Девушка ударила прикладом ружья по колоде, на которой они сидели. Кора, казавшаяся прочной, проломилась, обнаружив гнилую древесину, всю источенную так, что походила она на скат высотки, изрытой окопами, траншеями, ходами сообщений. Из этих траншей открывались ходы точно бы в крохотные блиндажики, и из одного такого отверстия вдруг показались шевелящиеся усики какого-то насекомого. Усики высунулись, помаячили и скрылись.

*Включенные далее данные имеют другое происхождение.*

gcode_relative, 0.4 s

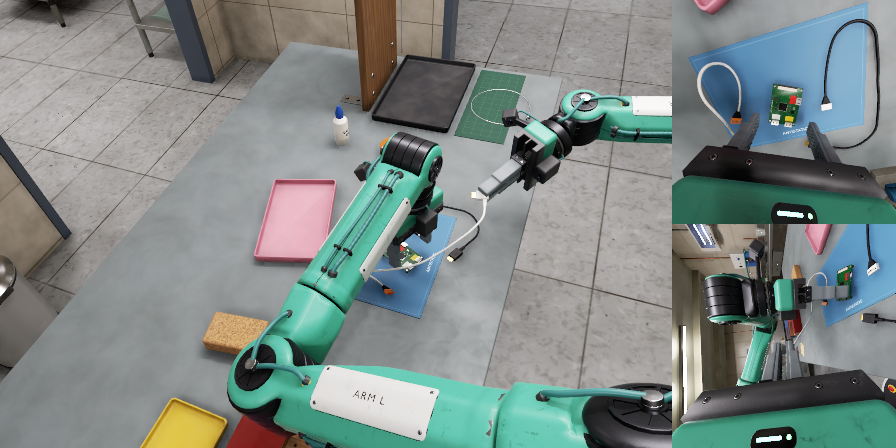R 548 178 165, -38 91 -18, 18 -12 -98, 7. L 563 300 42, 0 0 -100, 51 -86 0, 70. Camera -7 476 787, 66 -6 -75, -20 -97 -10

— Ну, видите! — радостно вскричала Василиса. — А вот у него, у муравья, другой прогноз. А он не бюро погоды, он никогда не ошибется. И я не ошибусь. Отец, прослушав сводку погоды, всегда спрашивает у деда Савватея: «А у тебя какие поправки?» — И вдруг без всякого перехода девушка сказала: — Разве это верно — маленький человек, большой человек, крыла... Разве не у всякой птицы свои крыла?

— Не крыла, а крылья, — поправила Дина, чтобы как-то оттянуть ответ. И в свою очередь спросила: — Ты, Василек, когда-нибудь любила?

— Сколько раз, — спокойно ответила девушка. — С одним парнем мы даже целовались. Школу кончали вместе. Он сейчас во флоте, или на флоте, как это лучше сказать?

— Ну, это детское, а всерьез?

— Всерьез? — Василиса задумалась, стирая рукавичкой снег со ствола своего ружья. Потом вздохнула, потупилась: — Всерьез?.. Отец вон за агронома одного, за Тольшу Субботина, сватает.

— Как сватает? Он же коммунист, ты комсомолка, какие же тут сватанья? — поразилась Дина.

Василиса тихо засмеялась:

— Да нет же, это так говорят — сватает, ну, хочет, чтобы мы поженились. Мечтает об этом... У нас, у Седых, если вам правду сказать, и дед Савватей и отец без венца, под отчие проклины женились... Ах, в ствол снег набился — нехорошо, может ржа схватить.

Порывшись в кармане, девушка достала складной нож, поднялась, срезала прямой прут и, очистив его от коры, стала остругивать.

— Шомполок сделаю, прочищу.

— А это что такое — проклины? Почему?

— Так уж вышло. Любовь такая была. Бабка моя, а потом моя мать — обе убежали без родительского благословения. А ведь это у староверов ух как каралось... У нас на Кряжом Седых чуть ли не целая улица. Так нас раньше и звали — Седые Клятые... Не слышали?

— Ну а он тебе нравится, этот Анатолий?

— Тольша? Хороший. За него на молодежных выселках любая побежит... Видный... Дед Савватей говорит, будто его, этого Тольшу, отец заместо себя в председатели натаскивает.

— Как натаскивает?

— Ну, как умная сука своих щенков на птицу или на зверя... Лисицы лисят тоже натаскивают... Ой!

Разговаривая, Василиса продолжала строгать, рука сорвалась на крепком сучке, и острый нож рассек девушке мякоть ладони, рассек так, что часть этой мякоти отделилась и вся рука мгновенно залилась кровью. Дина сложила в жгутик носовой платок и плотно перехватила запястье. Ток крови утих. Девушка помотала головой и сказала сквозь зубы, показывая глазами на дерево с пушистой кроной, стоящее невдалеке:

— Пихта... Сколупните со ствола свежей смолки, принесите. Только быстрей! — В голосе слышалась спокойная решительность.

Дина перебралась через сугроб к дереву и действительно увидела с солнечной стороны натеки прозрачной смолы. Она сняла пахучую слезинку величиною в лесной орех. Василиса сидела в той же позе, с таким же спокойным лицом, только румянец сошел и оно стало белым.